Court Opinion

ID: 6254142
Source: CourtListenerOpinion
Date Created: 2022-02-17 21:25:00.971247+00
Date Added: 2024-06-11T08:59:30.244059
License: Public Domain

Opinion by
Mr. Justice Simpson,
The defendant, the Borough of Plymouth, was engaged *208in digging a trench preparatory to constructing a sewer in Parrish street in said borough. The work was in charge of the street commissioner. The trench was about two and a half feet wide and seven feet deep, and was not shored up or cribbed in any way. Parallel with the trench was a recently built water main, and the earth excavated from the trench was thrown up on the side adjoining the water main. Plaintiff’s decedent had but lately become a laborer, had worked at the place only a short time, and had never before been in the trench. There was evidence that shoring or cribbing was necessary, that other workmen had noticed that the earth on the side of the trench towards the water main was showing signs of sliding into the trench; that they and also decedent had called the attention of the street commissioner to the matter, and' the latter replied that the trench was safe and directed defendant to go to work therein; that he did so, and was killed by the sliding in and falling upon him of the earth on the side towards the water main. There was an immaterial difference of opinion as to whether the caving in was caused by the weight of the excavated earth on the bank between the water main and the trench, or by a leak from a water pipe leading from the water main to' one of the houses abutting on the street.
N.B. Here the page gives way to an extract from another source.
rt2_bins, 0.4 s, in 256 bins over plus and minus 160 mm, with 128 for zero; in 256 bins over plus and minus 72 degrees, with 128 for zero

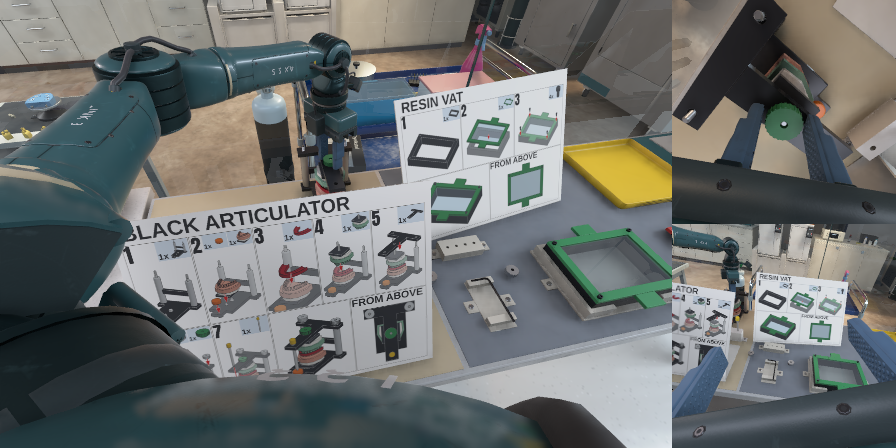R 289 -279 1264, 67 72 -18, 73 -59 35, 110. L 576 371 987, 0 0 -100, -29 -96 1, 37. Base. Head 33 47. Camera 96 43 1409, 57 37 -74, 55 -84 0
The suit was originally brought in the names of the widow and children as plaintiffs, but after the verdict the record was amended to make the widow the sole plaintiff.
The trial judge refused defendant’s point for binding instructions, and said to the jury that if they found the place was a dangerous one in which to work, but the danger was not so apparent and certain as to require decedent, in the exercise of reasonable care for his own protection, to refuse to work therein; or if, though doubtful on the subject, he was told by the street commissioner that it was all right and was directed by him to go therein, then plaintiff might recover. The verdict was *209for the plaintiff, and from the judgment thereon this appeal was taken.
The assignments of error raise but two questions: 1st. Was the amendment proper? and 2d. Was defendant entitled to binding instructions? Appellant’s oral and printed arguments limit the latter question to the inquiry: Was the danger so obvious that decedent was bound to notice it? It is impossible to understand how the trial judge could have so ruled as a matter of law, in view of the fact that defendant’s expert witnesses, who saw the trench just before the accident, testified that it was not a dangerous place, and did not need shores or cribs. But, assuming that, though an unskilled laborer, decedent might have known the fact had he carefully examined the trench, it is very clear the trial judge could not have declared as a matter of law, under all the evidence, that it was so imminently dangerous as to' require him to set up his judgment against that of the street commissioner, who had been doing this kind of work for years, and had been on this job from the beginning: Reese v. Clark, 198 Pa. 312; Moleskey v. South Fork Coal Mining Co., 247 Pa. 434. The argument of obvious danger also necessarily excludes a legal conclusion that the defendant was not negligent, even if that question had been argued, for how can a place be obviously dangerous to work in and there be no negligence in furnishing it as a place in which to work.
Nor was there any error in allowing the amendment of the statement of claim. It is true that under the Act of April 26, 1855, P. L. 309, the suit should have been originally brought, as by the amendment it was provided, in the name of- the widow alone, the children’s names being recited in the statement as those entitled to recover; but such an amendment is specifically provided for by the Act of April 12, 1858, P. L. 243, and it was not only error not to allow it, but would have been error to refuse it: South Easton v. Reinhart, 13 W. N. C. 389; *210Holmes v. Penna. R. R., 220 Pa. 189; Sontum v. Mahoning, Etc., St. Ry. Co., 226 Pa. 230.
The assignments of error are overruled, and the judgment is affirmed.